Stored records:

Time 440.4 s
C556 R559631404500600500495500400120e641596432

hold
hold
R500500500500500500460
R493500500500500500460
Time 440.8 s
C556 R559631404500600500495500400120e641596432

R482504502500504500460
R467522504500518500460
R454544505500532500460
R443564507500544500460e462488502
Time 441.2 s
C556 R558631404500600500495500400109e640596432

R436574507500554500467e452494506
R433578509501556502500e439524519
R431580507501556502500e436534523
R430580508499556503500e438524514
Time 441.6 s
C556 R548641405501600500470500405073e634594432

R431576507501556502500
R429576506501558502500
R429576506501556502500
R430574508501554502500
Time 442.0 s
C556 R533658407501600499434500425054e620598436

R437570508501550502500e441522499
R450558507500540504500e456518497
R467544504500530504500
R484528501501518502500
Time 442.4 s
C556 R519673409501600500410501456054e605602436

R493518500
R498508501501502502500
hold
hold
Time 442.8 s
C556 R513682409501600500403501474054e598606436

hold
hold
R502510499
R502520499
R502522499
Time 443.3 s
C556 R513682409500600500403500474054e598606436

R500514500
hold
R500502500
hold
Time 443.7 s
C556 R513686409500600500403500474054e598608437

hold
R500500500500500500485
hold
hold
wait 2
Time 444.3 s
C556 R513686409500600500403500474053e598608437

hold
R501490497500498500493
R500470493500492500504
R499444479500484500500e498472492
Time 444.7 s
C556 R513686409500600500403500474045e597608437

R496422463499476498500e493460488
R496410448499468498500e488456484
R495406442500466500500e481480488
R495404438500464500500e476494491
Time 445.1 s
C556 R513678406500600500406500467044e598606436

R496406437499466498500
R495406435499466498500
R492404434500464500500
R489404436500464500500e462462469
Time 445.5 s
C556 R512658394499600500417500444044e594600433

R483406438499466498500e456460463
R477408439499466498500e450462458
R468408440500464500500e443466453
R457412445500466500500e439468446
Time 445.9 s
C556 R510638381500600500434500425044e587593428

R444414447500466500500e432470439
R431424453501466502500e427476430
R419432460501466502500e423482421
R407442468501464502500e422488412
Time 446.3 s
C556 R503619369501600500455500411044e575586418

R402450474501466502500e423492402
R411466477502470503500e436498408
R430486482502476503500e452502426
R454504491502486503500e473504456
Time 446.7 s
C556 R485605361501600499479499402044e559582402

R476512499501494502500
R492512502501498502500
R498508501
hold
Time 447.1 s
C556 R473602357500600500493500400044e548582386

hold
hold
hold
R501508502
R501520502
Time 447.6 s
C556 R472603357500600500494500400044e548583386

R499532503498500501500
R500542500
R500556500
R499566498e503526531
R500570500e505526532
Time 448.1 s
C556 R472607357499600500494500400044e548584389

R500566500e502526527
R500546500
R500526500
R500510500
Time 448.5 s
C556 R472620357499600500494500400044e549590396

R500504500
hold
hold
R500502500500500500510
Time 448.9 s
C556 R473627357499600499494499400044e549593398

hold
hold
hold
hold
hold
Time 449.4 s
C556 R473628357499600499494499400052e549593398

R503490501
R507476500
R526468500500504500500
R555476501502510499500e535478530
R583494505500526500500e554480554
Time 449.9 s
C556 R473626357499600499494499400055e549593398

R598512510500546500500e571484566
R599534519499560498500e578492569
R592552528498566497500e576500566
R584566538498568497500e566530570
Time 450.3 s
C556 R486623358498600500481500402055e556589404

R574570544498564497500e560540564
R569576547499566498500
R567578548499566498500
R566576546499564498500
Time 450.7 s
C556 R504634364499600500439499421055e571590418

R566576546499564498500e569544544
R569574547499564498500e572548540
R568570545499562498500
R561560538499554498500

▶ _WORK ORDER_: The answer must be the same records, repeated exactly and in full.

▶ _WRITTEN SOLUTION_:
Time 440.4 s
C556 R559631404500600500495500400120e641596432

hold
hold
R500500500500500500460
R493500500500500500460
Time 440.8 s
C556 R559631404500600500495500400120e641596432

R482504502500504500460
R467522504500518500460
R454544505500532500460
R443564507500544500460e462488502
Time 441.2 s
C556 R558631404500600500495500400109e640596432

R436574507500554500467e452494506
R433578509501556502500e439524519
R431580507501556502500e436534523
R430580508499556503500e438524514
Time 441.6 s
C556 R548641405501600500470500405073e634594432

R431576507501556502500
R429576506501558502500
R429576506501556502500
R430574508501554502500
Time 442.0 s
C556 R533658407501600499434500425054e620598436

R437570508501550502500e441522499
R450558507500540504500e456518497
R467544504500530504500
R484528501501518502500
Time 442.4 s
C556 R519673409501600500410501456054e605602436

R493518500
R498508501501502502500
hold
hold
Time 442.8 s
C556 R513682409501600500403501474054e598606436

hold
hold
R502510499
R502520499
R502522499
Time 443.3 s
C556 R513682409500600500403500474054e598606436

R500514500
hold
R500502500
hold
Time 443.7 s
C556 R513686409500600500403500474054e598608437

hold
R500500500500500500485
hold
hold
wait 2
Time 444.3 s
C556 R513686409500600500403500474053e598608437

hold
R501490497500498500493
R500470493500492500504
R499444479500484500500e498472492
Time 444.7 s
C556 R513686409500600500403500474045e597608437

R496422463499476498500e493460488
R496410448499468498500e488456484
R495406442500466500500e481480488
R495404438500464500500e476494491
Time 445.1 s
C556 R513678406500600500406500467044e598606436

R496406437499466498500
R495406435499466498500
R492404434500464500500
R489404436500464500500e462462469
Time 445.5 s
C556 R512658394499600500417500444044e594600433

R483406438499466498500e456460463
R477408439499466498500e450462458
R468408440500464500500e443466453
R457412445500466500500e439468446
Time 445.9 s
C556 R510638381500600500434500425044e587593428

R444414447500466500500e432470439
R431424453501466502500e427476430
R419432460501466502500e423482421
R407442468501464502500e422488412
Time 446.3 s
C556 R503619369501600500455500411044e575586418

R402450474501466502500e423492402
R411466477502470503500e436498408
R430486482502476503500e452502426
R454504491502486503500e473504456
Time 446.7 s
C556 R485605361501600499479499402044e559582402

R476512499501494502500
R492512502501498502500
R498508501
hold
Time 447.1 s
C556 R473602357500600500493500400044e548582386

hold
hold
hold
R501508502
R501520502
Time 447.6 s
C556 R472603357500600500494500400044e548583386

R499532503498500501500
R500542500
R500556500
R499566498e503526531
R500570500e505526532
Time 448.1 s
C556 R472607357499600500494500400044e548584389

R500566500e502526527
R500546500
R500526500
R500510500
Time 448.5 s
C556 R472620357499600500494500400044e549590396

R500504500
hold
hold
R500502500500500500510
Time 448.9 s
C556 R473627357499600499494499400044e549593398

hold
hold
hold
hold
hold
Time 449.4 s
C556 R473628357499600499494499400052e549593398

R503490501
R507476500
R526468500500504500500
R555476501502510499500e535478530
R583494505500526500500e554480554
Time 449.9 s
C556 R473626357499600499494499400055e549593398

R598512510500546500500e571484566
R599534519499560498500e578492569
R592552528498566497500e576500566
R584566538498568497500e566530570
Time 450.3 s
C556 R486623358498600500481500402055e556589404

R574570544498564497500e560540564
R569576547499566498500
R567578548499566498500
R566576546499564498500
Time 450.7 s
C556 R504634364499600500439499421055e571590418

R566576546499564498500e569544544
R569574547499564498500e572548540
R568570545499562498500
R561560538499554498500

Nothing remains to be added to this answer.